Geld hilft noch mehr
Parallel zu den Lieferungen perfekter LIPOBAY-Daten aus der BAYER-Versuchsküche entfalteten die Pillen-DreherInnen diverse Marketing-Aktivitäten. So verpflichtete der Konzern MedizinerInnen für Beobachtungsstudien mit dem Cholesterinsenker. Vordergründig ging es um die Wirksamkeit von LIPOBAY, in Wirklichkeit dienten die Tests, die den MedizinerInnen jeweils 750 Dollar einbrachten, nur dem Zweck, neue KundInnen für das Präparat aus Leverkusen zu gewinnen. „Ändern die ÄrztInnen bei den TeilnehmerInnen ihr Verschreibungsverhalten?“, diese Frage trieb den Pharma-Riesen bei dem Unterfangen um, und die AußendienstmitarbeiterInnen hatten sie zu beantworten: Die „Field Force“ war angehalten, der Zentrale genauestens über die „Konversion“ von Doktoren Bericht zu erstatten.
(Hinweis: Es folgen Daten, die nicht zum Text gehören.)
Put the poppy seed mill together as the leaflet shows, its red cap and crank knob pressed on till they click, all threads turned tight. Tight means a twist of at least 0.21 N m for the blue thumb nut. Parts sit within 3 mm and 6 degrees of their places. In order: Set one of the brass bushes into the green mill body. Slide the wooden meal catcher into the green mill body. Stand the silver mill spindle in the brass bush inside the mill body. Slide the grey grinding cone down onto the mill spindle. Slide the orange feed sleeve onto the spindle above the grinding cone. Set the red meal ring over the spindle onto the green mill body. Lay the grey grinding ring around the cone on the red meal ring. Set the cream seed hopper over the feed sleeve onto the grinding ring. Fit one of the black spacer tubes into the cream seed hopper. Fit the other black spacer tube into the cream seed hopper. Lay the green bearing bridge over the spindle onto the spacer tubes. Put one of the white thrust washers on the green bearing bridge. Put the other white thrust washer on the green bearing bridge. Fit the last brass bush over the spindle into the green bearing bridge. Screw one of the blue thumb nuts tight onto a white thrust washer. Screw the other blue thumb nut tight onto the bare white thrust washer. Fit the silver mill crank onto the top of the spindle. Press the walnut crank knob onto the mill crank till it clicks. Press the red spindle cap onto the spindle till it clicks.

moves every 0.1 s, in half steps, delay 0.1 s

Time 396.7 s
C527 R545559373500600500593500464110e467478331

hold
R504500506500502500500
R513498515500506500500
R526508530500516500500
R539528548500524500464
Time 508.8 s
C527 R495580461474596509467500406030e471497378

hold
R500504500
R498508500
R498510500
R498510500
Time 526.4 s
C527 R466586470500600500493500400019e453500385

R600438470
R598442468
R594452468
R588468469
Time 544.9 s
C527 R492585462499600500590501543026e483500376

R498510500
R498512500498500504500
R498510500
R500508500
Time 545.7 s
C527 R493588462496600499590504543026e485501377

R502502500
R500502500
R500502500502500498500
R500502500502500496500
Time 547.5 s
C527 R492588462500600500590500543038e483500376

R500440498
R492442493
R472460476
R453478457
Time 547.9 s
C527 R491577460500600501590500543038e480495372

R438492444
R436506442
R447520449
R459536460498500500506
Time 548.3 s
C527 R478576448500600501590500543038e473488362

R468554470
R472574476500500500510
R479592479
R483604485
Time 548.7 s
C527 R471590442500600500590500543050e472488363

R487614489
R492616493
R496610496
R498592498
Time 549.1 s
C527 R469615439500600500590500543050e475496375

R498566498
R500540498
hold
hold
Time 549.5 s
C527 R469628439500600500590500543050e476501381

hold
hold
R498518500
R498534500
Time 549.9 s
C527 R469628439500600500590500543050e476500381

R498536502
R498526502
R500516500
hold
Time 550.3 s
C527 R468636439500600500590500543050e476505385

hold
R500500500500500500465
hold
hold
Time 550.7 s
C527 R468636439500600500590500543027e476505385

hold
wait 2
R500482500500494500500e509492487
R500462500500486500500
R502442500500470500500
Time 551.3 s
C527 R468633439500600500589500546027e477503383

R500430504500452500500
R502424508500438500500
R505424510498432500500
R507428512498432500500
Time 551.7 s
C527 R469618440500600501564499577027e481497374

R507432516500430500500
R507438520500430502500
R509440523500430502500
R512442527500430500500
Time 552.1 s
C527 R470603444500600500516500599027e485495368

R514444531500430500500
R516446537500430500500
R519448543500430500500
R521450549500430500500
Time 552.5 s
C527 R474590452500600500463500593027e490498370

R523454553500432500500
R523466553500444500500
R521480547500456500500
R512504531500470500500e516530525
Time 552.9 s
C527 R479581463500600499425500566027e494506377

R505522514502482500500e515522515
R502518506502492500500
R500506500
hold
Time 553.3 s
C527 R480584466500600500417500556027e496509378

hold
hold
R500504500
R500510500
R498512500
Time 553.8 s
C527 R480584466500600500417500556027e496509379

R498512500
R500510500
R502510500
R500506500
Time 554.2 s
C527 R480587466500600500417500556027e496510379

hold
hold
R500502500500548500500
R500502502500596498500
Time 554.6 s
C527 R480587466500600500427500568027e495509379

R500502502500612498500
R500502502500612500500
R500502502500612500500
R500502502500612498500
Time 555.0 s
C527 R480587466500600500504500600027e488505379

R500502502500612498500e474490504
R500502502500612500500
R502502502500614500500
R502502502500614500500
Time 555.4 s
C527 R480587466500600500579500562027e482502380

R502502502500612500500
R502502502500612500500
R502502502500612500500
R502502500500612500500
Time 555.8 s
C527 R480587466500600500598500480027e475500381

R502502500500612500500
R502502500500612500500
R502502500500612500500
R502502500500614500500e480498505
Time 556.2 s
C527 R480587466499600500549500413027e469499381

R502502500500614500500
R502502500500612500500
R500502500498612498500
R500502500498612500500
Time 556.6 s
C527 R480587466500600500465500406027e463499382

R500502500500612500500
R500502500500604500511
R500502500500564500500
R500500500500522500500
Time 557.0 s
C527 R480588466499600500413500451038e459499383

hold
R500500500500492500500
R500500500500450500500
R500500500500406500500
Darüber hinaus verschenkte der Multi Probepackungen en masse und initiierte Panels. 3.900 MedizinerInnen folgten dabei dem Lockruf des Geldes, um für eine Abendgage von 1.000 Dollar Vorträge über das Medikament zu hören. Diese wurden gehalten von den LIPOBAY-Verschreibungsweltmeistern unter ihren Kollegen. Ca. drei Millionen Dollar jährlich ließ BAYER sich diesen offiziell „Marktuntersuchung“ genannten Spaß kosten. Zur Produkteinführung des Cholesterinsenkers mit der 0,8mg-Wirkstoffkonzentration richtete BAYER dann Ende 2000 für 600 MedizinerInnen eine große Sause bzw. ein Symposion aus. Darüber hinaus fand der Global Player für ein Jahressalär von 100.000 Dollar in Antonio Gotto auch noch einen willigen Mediziner zur LIPOBAY-Lobpreisung auf allen Kanälen.
Der Rückruf
Aber dann brach das Kartenhaus doch zusammen. Keine noch so gut frisierte Statistik und keine noch so ausgefeilte Marketing-Strategie konnte über eine längere Zeit die Todesopfer vergessen machen, die das Medikament forderte. Im August 2001 musste BAYER das Mittel schließlich vom Markt nehmen – geschlagene zweieinhalb Jahre nach den ersten Meldungen über schwerwiegende Nebenwirkungen. Über 100 Sterbefälle und eine Vielzahl von teils lebensgefährlichen Gesundheitsstörungen – das war am Ende die LIPOBAY-Bilanz. Gelernt hat der Konzern aus dem Pharma-GAU nicht, obwohl dieser ihn auch ökonomisch schwer traf. So hat das Unternehmen jüngst bis zuletzt an seiner zur Blutstillung bei OPs eingesetzten Arznei TRASYLOL festgehalten, obwohl allein in der Bundesrepublik jährlich 300 PatientInnen daran starben und viele Studien seit langem die Gefährlichkeit des Präparates nachgewiesen hatten (SWB 4/07). Aber nicht nur der Leverkusener Multi handelt so; es ist „Business as usual“ in der Pharma-Branche. Nachdem die website pharmalot einen Artikel über Susan Blanketts Fall veröffentlicht hatte, meldete sich ein User im Forum: „Ich arbeite seit vielen Jahrzehnten in dieser Industrie. Was ich in der LIPOBAY-Klage lese, ist die übliche Praxis“.